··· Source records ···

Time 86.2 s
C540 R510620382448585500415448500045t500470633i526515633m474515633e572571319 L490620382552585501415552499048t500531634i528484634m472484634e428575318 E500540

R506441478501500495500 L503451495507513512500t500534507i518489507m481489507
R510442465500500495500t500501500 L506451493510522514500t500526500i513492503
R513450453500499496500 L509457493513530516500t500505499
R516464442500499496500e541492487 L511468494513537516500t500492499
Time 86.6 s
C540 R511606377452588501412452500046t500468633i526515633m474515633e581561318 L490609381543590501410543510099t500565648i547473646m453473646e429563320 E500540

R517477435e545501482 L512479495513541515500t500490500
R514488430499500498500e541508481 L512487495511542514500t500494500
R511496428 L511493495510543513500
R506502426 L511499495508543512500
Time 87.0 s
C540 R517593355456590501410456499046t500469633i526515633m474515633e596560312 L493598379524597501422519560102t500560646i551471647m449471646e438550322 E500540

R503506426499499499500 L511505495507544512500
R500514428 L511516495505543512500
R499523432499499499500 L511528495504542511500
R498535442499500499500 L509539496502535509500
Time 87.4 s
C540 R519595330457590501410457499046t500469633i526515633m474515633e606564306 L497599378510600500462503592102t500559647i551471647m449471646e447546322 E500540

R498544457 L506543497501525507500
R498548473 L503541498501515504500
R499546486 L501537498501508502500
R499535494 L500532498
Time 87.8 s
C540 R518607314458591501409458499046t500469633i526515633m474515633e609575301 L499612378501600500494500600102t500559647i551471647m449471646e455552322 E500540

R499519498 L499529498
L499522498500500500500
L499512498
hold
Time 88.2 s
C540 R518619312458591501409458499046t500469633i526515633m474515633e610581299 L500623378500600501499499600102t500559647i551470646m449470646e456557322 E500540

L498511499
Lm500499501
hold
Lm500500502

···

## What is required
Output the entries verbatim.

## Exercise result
Time 86.2 s
C540 R510620382448585500415448500045t500470633i526515633m474515633e572571319 L490620382552585501415552499048t500531634i528484634m472484634e428575318 E500540

R506441478501500495500 L503451495507513512500t500534507i518489507m481489507
R510442465500500495500t500501500 L506451493510522514500t500526500i513492503
R513450453500499496500 L509457493513530516500t500505499
R516464442500499496500e541492487 L511468494513537516500t500492499
Time 86.6 s
C540 R511606377452588501412452500046t500468633i526515633m474515633e581561318 L490609381543590501410543510099t500565648i547473646m453473646e429563320 E500540

R517477435e545501482 L512479495513541515500t500490500
R514488430499500498500e541508481 L512487495511542514500t500494500
R511496428 L511493495510543513500
R506502426 L511499495508543512500
Time 87.0 s
C540 R517593355456590501410456499046t500469633i526515633m474515633e596560312 L493598379524597501422519560102t500560646i551471647m449471646e438550322 E500540

R503506426499499499500 L511505495507544512500
R500514428 L511516495505543512500
R499523432499499499500 L511528495504542511500
R498535442499500499500 L509539496502535509500
Time 87.4 s
C540 R519595330457590501410457499046t500469633i526515633m474515633e606564306 L497599378510600500462503592102t500559647i551471647m449471646e447546322 E500540

R498544457 L506543497501525507500
R498548473 L503541498501515504500
R499546486 L501537498501508502500
R499535494 L500532498
Time 87.8 s
C540 R518607314458591501409458499046t500469633i526515633m474515633e609575301 L499612378501600500494500600102t500559647i551471647m449471646e455552322 E500540

R499519498 L499529498
L499522498500500500500
L499512498
hold
Time 88.2 s
C540 R518619312458591501409458499046t500469633i526515633m474515633e610581299 L500623378500600501499499600102t500559647i551470646m449470646e456557322 E500540

L498511499
Lm500499501
hold
Lm500500502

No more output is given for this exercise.